12:25 El que ama su vida,
la pierde; y el que odia su vida en este mundo, la guardará
para una vida eterna.
12:26 Si alguno me sirve,
que me siga, y donde yo esté, allí estará también mi
servidor. Si alguno me sirve, el Padre le honrará.
12:27 Ahora mi alma está
turbada. Y ¿que voy a decir? ¡Padre, líbrame de esta hora!
Pero ¡si he llegado a esta hora para esto!
12:28 Padre, glorifica tu
Nombre.» Vino entonces una voz del cielo: «Le he glorificado y
de nuevo le glorificaré.»
12:29 La gente que estaba
allí y lo oyó decía que había sido un trueno.
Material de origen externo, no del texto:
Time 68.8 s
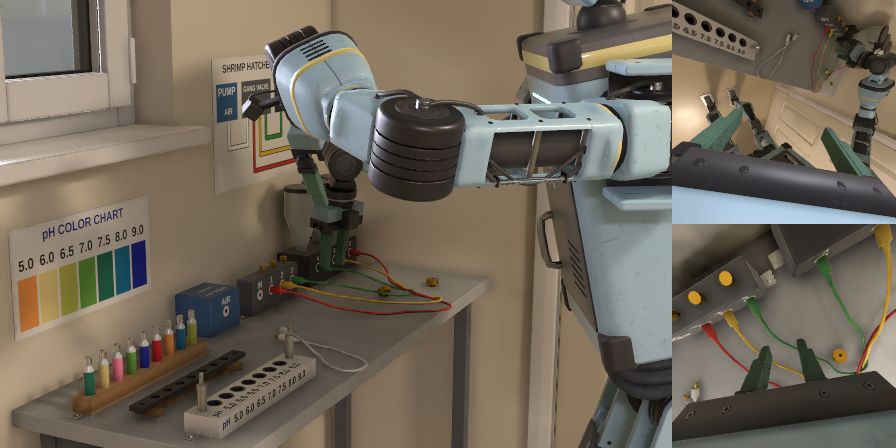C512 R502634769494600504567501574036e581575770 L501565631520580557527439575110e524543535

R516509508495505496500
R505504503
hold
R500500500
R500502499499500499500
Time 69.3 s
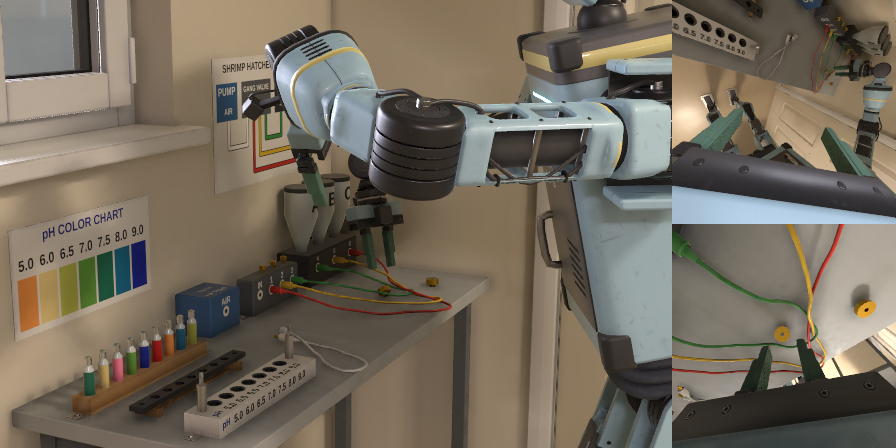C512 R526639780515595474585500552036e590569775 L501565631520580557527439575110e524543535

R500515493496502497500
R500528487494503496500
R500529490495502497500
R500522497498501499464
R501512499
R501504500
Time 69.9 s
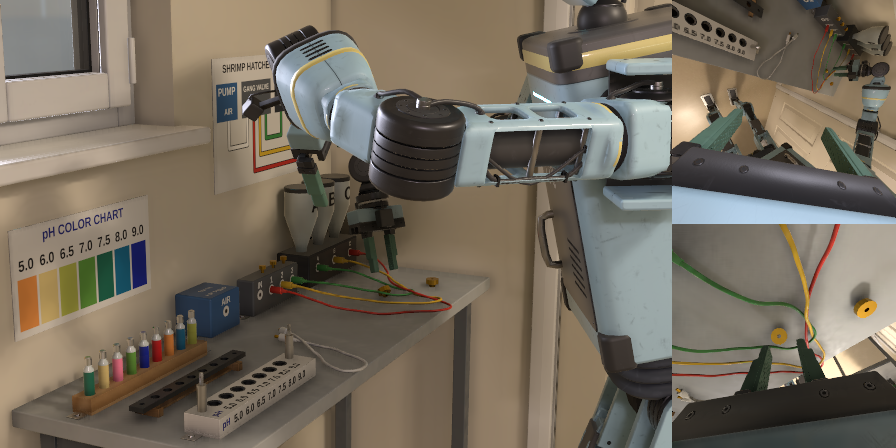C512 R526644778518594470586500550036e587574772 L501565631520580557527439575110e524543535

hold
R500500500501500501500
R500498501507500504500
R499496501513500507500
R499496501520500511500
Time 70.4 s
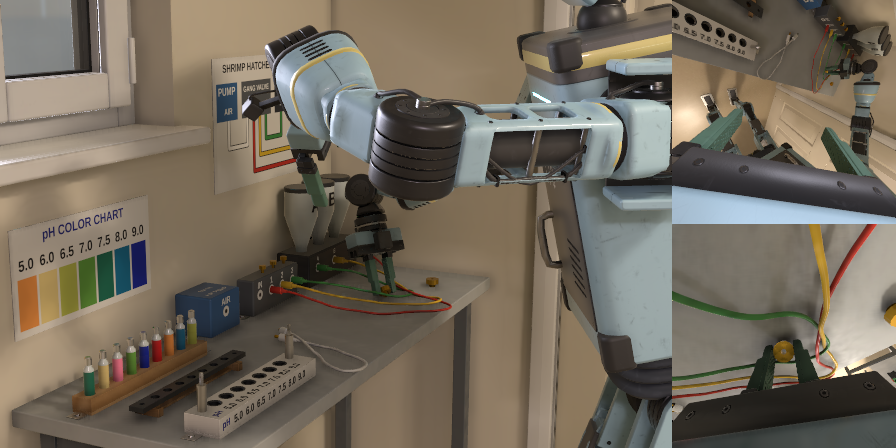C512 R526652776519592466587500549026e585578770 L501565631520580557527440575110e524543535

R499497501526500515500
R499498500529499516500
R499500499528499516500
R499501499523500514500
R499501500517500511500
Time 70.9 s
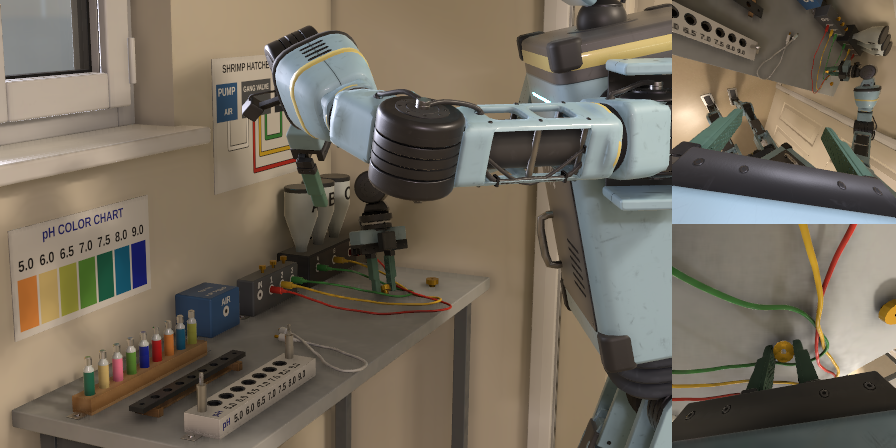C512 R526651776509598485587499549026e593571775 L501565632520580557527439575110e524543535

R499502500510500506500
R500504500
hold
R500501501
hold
Otros decían:
«Le ha hablado un ángel.»
12:30 Jesús respondió:
«No ha venido esta voz por mí, sino por vosotros.
12:31 Ahora es el juicio
de este mundo; ahora el Príncipe de este mundo será echado
fuera.
12:32 Y yo cuando sea
levando de la tierra, atraeré a todos hacia mí.»
12:33 Decía esto para
significar de qué muerte iba a morir.
12:34 La gente le respondió:
«Nosotros sabemos por la Ley que el Cristo permanece para
siempre. ¿Cómo dices tú que es preciso que el Hijo del hombre
sea levantado? ¿Quién es ese Hijo del hombre?»
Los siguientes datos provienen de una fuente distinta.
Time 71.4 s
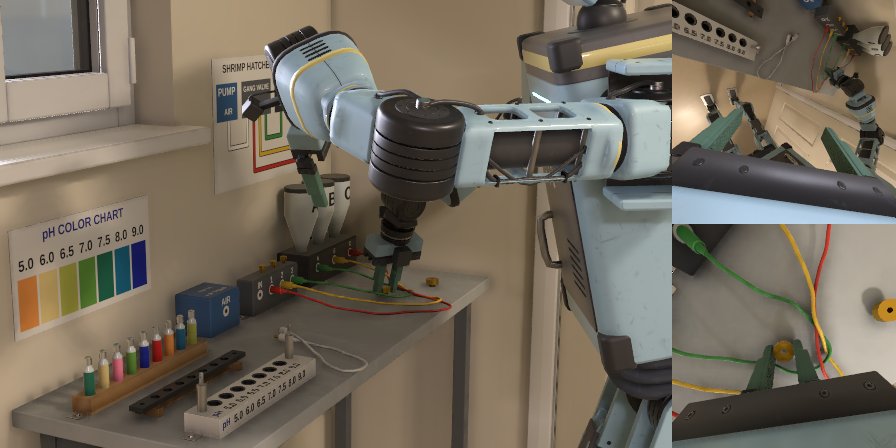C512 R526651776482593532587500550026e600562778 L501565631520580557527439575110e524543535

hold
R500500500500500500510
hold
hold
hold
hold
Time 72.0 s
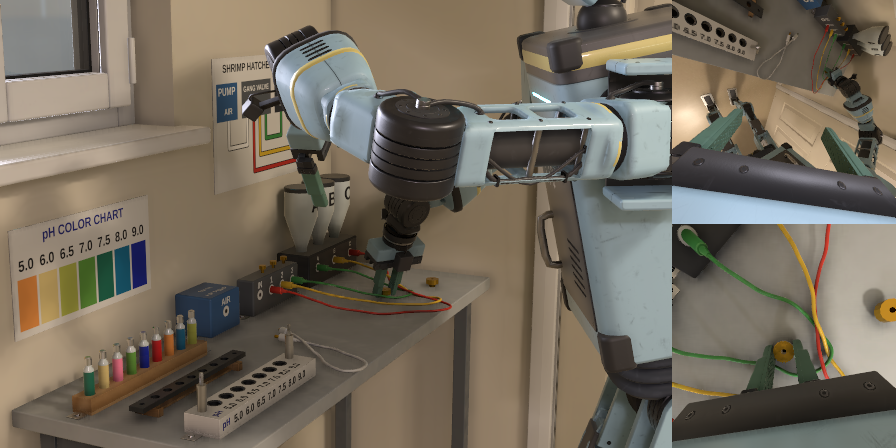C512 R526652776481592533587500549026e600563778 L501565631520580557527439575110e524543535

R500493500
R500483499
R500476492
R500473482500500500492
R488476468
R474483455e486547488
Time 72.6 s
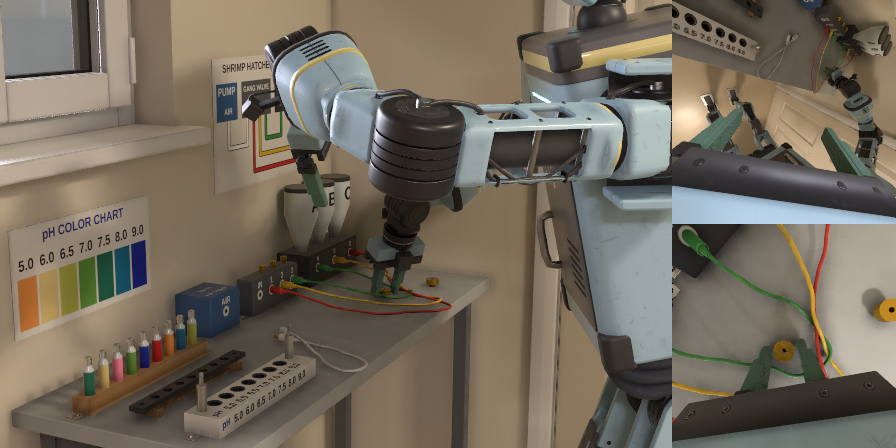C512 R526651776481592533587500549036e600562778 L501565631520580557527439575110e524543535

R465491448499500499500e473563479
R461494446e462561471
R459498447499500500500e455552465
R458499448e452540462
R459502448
12:35 Jesús les dijo: «Todavía,
por un poco de tiempo, está la luz entre vosotros. Caminad
mientras tenéis la luz, para que no os sorprendan las
tinieblas; el que camina en tinieblas, no sabe a dónde va.
12:36 Mientras tenéis la
luz, creed en la luz, para que seáis hijos de luz.» Dicho
esto, se marchó Jesús y se ocultó de ellos.